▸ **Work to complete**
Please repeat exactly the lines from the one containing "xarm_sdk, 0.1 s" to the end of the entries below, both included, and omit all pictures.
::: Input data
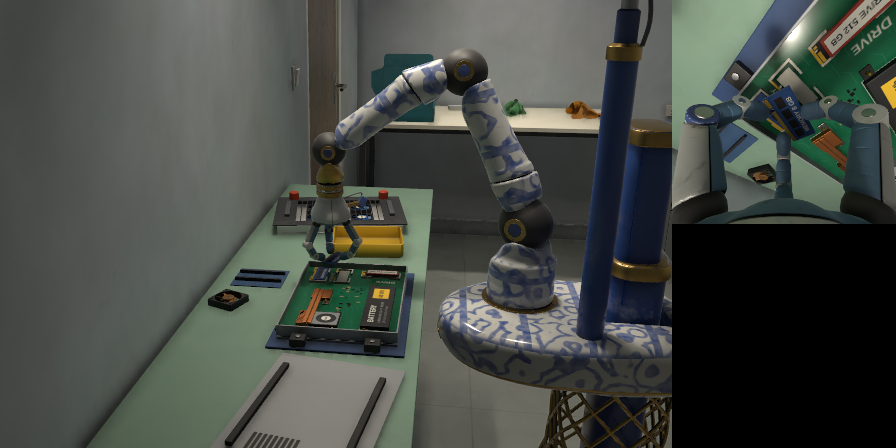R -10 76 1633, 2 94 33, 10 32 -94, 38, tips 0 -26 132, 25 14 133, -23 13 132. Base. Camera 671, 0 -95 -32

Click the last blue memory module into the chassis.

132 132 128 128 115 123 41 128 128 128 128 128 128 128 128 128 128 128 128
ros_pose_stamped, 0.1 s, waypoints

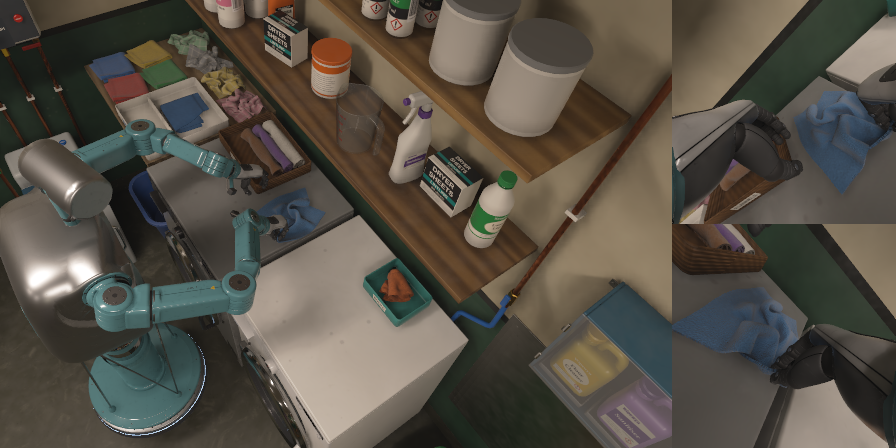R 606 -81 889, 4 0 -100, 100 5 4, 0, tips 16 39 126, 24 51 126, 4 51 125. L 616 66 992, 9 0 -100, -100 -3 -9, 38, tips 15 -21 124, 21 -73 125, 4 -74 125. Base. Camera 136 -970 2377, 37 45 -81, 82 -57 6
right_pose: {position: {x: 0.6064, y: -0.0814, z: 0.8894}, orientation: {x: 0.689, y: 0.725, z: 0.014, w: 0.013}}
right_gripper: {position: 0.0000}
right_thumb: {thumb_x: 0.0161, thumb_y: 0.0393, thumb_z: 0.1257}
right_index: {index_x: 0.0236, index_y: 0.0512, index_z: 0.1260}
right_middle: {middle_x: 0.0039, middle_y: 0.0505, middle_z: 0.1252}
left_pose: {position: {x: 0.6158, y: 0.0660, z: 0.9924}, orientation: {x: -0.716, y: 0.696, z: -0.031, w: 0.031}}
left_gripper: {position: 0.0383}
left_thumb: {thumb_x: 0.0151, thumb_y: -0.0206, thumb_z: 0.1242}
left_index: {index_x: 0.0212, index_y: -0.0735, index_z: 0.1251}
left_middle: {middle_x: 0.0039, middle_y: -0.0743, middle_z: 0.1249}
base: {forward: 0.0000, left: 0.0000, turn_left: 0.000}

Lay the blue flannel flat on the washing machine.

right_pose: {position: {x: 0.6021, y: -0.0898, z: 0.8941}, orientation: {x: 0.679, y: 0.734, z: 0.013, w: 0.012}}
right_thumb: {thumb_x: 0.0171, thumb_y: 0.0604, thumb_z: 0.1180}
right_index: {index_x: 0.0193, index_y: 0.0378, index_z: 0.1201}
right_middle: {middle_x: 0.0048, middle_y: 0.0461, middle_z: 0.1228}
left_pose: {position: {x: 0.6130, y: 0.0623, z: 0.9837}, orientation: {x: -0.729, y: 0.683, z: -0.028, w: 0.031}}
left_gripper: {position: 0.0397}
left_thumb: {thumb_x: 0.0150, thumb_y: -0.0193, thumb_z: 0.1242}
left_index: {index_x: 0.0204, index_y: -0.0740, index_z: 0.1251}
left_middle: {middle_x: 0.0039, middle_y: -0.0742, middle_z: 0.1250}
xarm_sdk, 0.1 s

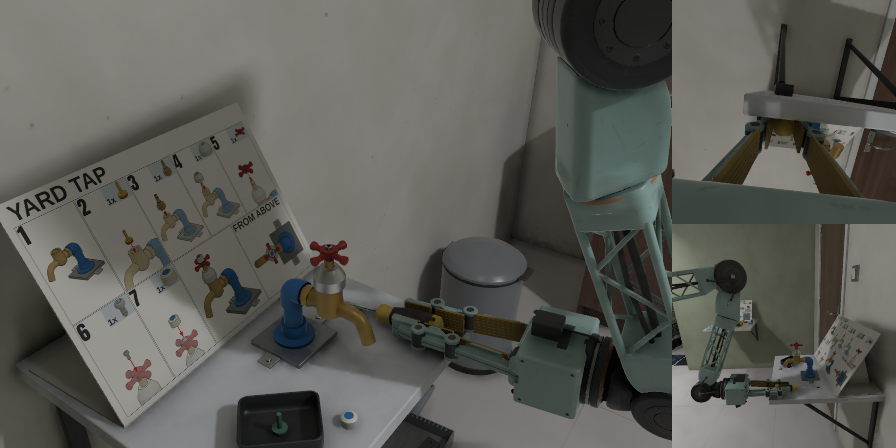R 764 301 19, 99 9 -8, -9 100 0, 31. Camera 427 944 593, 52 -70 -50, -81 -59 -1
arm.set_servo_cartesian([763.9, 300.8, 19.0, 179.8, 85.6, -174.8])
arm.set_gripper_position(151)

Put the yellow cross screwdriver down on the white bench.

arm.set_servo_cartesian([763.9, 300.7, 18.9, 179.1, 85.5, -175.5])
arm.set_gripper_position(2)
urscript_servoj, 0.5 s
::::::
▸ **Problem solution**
xarm_sdk, 0.1 s

R 764 301 19, 99 9 -8, -9 100 0, 31. Camera 427 944 593, 52 -70 -50, -81 -59 -1
arm.set_servo_cartesian([763.9, 300.8, 19.0, 179.8, 85.6, -174.8])
arm.set_gripper_position(151)

Put the yellow cross screwdriver down on the white bench.

arm.set_servo_cartesian([763.9, 300.7, 18.9, 179.1, 85.5, -175.5])
arm.set_gripper_position(2)
urscript_servoj, 0.5 s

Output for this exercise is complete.